Leg
telangiectasias and reticular veins are a common complaint affecting more than 80% of the population to some extent. To date, the gold standard remains
sclerotherapy for most patients. However, there may be some specific situations, where
sclerotherapy is contraindicated such as needle
phobia,
allergy to certain
sclerosing agents, and the presence of vessels smaller than the diameter of a 30-gauge needle (including telangiectatic matting). In these cases, transcutaneous
laser therapy is a valuable alternative. Currently, different
laser modalities have been proposed for the management of leg veins. The aim of this article is to present an overview of the basic principles of transcutaneous
laser therapy of leg veins and to review the existing literature on this subject, including the most recent developments. The 532-nm
potassium titanyl phosphate (
KTP) laser, the 585-600-nm
pulsed dye laser, the 755-nm
alexandrite laser, various 800-983-nm
diode lasers, and the 1,064-nm
neodymium yttrium-aluminum-garnet (
Nd:YAG) laser and various intense pulsed light sources have been investigated for this indication.

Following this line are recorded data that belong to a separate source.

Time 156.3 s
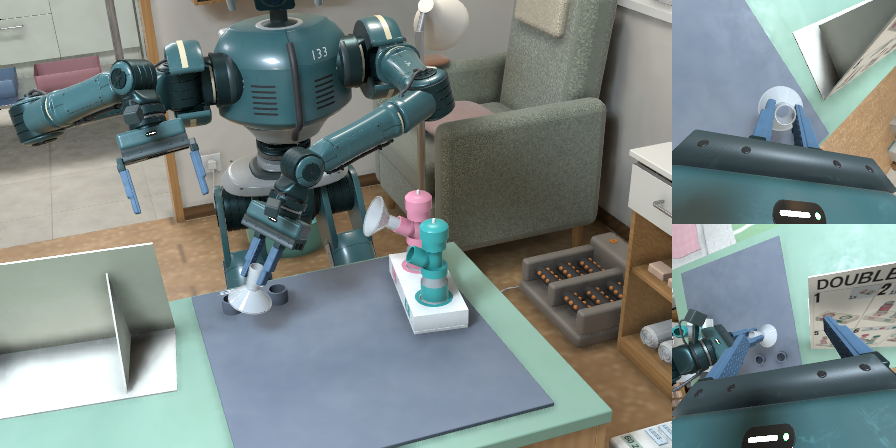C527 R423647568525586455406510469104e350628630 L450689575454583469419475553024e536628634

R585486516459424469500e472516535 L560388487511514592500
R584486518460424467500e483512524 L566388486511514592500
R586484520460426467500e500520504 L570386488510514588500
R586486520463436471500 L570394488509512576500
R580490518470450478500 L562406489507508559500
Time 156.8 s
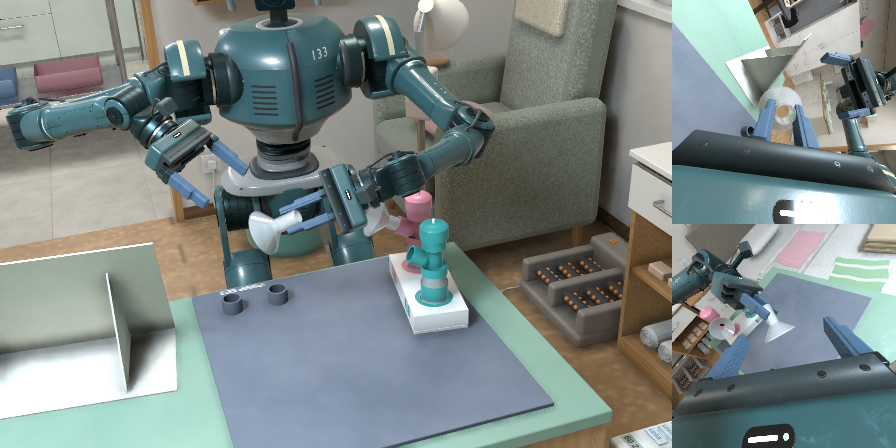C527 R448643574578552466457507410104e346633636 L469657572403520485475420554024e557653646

The KTP and
pulsed dye laser are an effective treatment option for small vessels (<1 mm). The side effect profile is usually favorable to that of longer wavelength modalities. For larger veins, the use of a longer wavelength is required. According to the scarce evidence available, the
Nd:YAG laser produces better clinical results than the
alexandrite and
diode laser. Penetration depth is high, whereas absorption by
melanin is low, making the
Nd:YAG laser suitable for the treatment of larger and deeply located veins and for the treatment of patients with dark skin types. Clinical outcome of
Nd:YAG laser therapy approximates that of
sclerotherapy, although the latter is associated with less
pain. New developments include (1) the use of a nonuniform pulse sequence or a dual-wavelength modality, inducing
methemoglobin formation and enhancing the optical absorption properties of the target structure, (2) pulse stacking and multiple pass
laser treatment, (3) combination of
laser therapy with
sclerotherapy or radiofrequency, and (4) indocyanin green enhanced
laser therapy. Future studies will have to confirm the role of these developments in the treatment of leg veins. The literature still lacks double-blind controlled clinical trials comparing the different
laser modalities with each other and with
sclerotherapy. Such trials should be the focus of future research.